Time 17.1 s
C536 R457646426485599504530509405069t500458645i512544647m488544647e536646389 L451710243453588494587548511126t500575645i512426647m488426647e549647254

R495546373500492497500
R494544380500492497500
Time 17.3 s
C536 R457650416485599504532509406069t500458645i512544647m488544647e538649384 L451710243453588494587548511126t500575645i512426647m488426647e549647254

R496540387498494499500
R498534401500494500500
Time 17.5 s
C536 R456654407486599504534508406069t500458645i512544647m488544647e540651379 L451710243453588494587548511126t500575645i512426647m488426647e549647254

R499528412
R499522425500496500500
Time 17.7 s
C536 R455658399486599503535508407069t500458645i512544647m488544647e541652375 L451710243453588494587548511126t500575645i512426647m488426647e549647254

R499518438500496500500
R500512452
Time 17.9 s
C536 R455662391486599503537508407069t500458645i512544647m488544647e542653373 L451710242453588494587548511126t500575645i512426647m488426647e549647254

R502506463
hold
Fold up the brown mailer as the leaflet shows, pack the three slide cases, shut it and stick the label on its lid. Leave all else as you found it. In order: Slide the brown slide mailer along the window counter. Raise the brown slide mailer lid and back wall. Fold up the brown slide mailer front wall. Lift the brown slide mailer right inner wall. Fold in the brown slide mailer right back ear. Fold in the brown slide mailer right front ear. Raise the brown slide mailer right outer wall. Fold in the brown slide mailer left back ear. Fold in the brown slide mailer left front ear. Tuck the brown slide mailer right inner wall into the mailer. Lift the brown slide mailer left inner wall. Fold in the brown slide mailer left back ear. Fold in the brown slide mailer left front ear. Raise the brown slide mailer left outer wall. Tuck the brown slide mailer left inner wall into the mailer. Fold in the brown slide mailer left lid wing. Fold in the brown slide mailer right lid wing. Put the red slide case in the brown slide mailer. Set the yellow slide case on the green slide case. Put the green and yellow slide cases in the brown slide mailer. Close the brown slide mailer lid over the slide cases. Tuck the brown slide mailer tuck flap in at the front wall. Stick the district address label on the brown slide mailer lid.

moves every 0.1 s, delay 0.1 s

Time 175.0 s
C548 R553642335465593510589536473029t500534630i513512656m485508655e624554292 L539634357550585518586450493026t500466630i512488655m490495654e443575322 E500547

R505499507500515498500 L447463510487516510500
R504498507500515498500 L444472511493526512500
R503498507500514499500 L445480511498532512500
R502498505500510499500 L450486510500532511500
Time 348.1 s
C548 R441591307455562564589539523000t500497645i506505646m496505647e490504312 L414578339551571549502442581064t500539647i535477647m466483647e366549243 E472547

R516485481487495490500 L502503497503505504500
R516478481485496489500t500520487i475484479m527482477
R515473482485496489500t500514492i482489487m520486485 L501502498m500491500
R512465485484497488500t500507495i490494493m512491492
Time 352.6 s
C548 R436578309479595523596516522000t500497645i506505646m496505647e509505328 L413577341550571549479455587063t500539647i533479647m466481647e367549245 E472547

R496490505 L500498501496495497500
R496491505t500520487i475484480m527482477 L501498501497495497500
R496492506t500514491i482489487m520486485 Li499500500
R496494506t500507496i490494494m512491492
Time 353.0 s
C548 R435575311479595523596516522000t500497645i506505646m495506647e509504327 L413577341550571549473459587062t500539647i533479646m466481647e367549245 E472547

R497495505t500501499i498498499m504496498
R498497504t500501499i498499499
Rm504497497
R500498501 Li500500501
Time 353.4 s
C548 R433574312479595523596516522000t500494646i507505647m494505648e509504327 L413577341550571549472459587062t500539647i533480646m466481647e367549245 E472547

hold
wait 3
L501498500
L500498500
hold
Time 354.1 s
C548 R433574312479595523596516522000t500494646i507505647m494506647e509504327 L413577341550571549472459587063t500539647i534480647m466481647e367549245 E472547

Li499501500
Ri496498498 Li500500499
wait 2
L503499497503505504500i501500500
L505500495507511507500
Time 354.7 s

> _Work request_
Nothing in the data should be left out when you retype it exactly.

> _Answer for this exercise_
Time 17.1 s
C536 R457646426485599504530509405069t500458645i512544647m488544647e536646389 L451710243453588494587548511126t500575645i512426647m488426647e549647254

R495546373500492497500
R494544380500492497500
Time 17.3 s
C536 R457650416485599504532509406069t500458645i512544647m488544647e538649384 L451710243453588494587548511126t500575645i512426647m488426647e549647254

R496540387498494499500
R498534401500494500500
Time 17.5 s
C536 R456654407486599504534508406069t500458645i512544647m488544647e540651379 L451710243453588494587548511126t500575645i512426647m488426647e549647254

R499528412
R499522425500496500500
Time 17.7 s
C536 R455658399486599503535508407069t500458645i512544647m488544647e541652375 L451710243453588494587548511126t500575645i512426647m488426647e549647254

R499518438500496500500
R500512452
Time 17.9 s
C536 R455662391486599503537508407069t500458645i512544647m488544647e542653373 L451710242453588494587548511126t500575645i512426647m488426647e549647254

R502506463
hold
Fold up the brown mailer as the leaflet shows, pack the three slide cases, shut it and stick the label on its lid. Leave all else as you found it. In order: Slide the brown slide mailer along the window counter. Raise the brown slide mailer lid and back wall. Fold up the brown slide mailer front wall. Lift the brown slide mailer right inner wall. Fold in the brown slide mailer right back ear. Fold in the brown slide mailer right front ear. Raise the brown slide mailer right outer wall. Fold in the brown slide mailer left back ear. Fold in the brown slide mailer left front ear. Tuck the brown slide mailer right inner wall into the mailer. Lift the brown slide mailer left inner wall. Fold in the brown slide mailer left back ear. Fold in the brown slide mailer left front ear. Raise the brown slide mailer left outer wall. Tuck the brown slide mailer left inner wall into the mailer. Fold in the brown slide mailer left lid wing. Fold in the brown slide mailer right lid wing. Put the red slide case in the brown slide mailer. Set the yellow slide case on the green slide case. Put the green and yellow slide cases in the brown slide mailer. Close the brown slide mailer lid over the slide cases. Tuck the brown slide mailer tuck flap in at the front wall. Stick the district address label on the brown slide mailer lid.

moves every 0.1 s, delay 0.1 s

Time 175.0 s
C548 R553642335465593510589536473029t500534630i513512656m485508655e624554292 L539634357550585518586450493026t500466630i512488655m490495654e443575322 E500547

R505499507500515498500 L447463510487516510500
R504498507500515498500 L444472511493526512500
R503498507500514499500 L445480511498532512500
R502498505500510499500 L450486510500532511500
Time 348.1 s
C548 R441591307455562564589539523000t500497645i506505646m496505647e490504312 L414578339551571549502442581064t500539647i535477647m466483647e366549243 E472547

R516485481487495490500 L502503497503505504500
R516478481485496489500t500520487i475484479m527482477
R515473482485496489500t500514492i482489487m520486485 L501502498m500491500
R512465485484497488500t500507495i490494493m512491492
Time 352.6 s
C548 R436578309479595523596516522000t500497645i506505646m496505647e509505328 L413577341550571549479455587063t500539647i533479647m466481647e367549245 E472547

R496490505 L500498501496495497500
R496491505t500520487i475484480m527482477 L501498501497495497500
R496492506t500514491i482489487m520486485 Li499500500
R496494506t500507496i490494494m512491492
Time 353.0 s
C548 R435575311479595523596516522000t500497645i506505646m495506647e509504327 L413577341550571549473459587062t500539647i533479646m466481647e367549245 E472547

R497495505t500501499i498498499m504496498
R498497504t500501499i498499499
Rm504497497
R500498501 Li500500501
Time 353.4 s
C548 R433574312479595523596516522000t500494646i507505647m494505648e509504327 L413577341550571549472459587062t500539647i533480646m466481647e367549245 E472547

hold
wait 3
L501498500
L500498500
hold
Time 354.1 s
C548 R433574312479595523596516522000t500494646i507505647m494506647e509504327 L413577341550571549472459587063t500539647i534480647m466481647e367549245 E472547

Li499501500
Ri496498498 Li500500499
wait 2
L503499497503505504500i501500500
L505500495507511507500
Time 354.7 s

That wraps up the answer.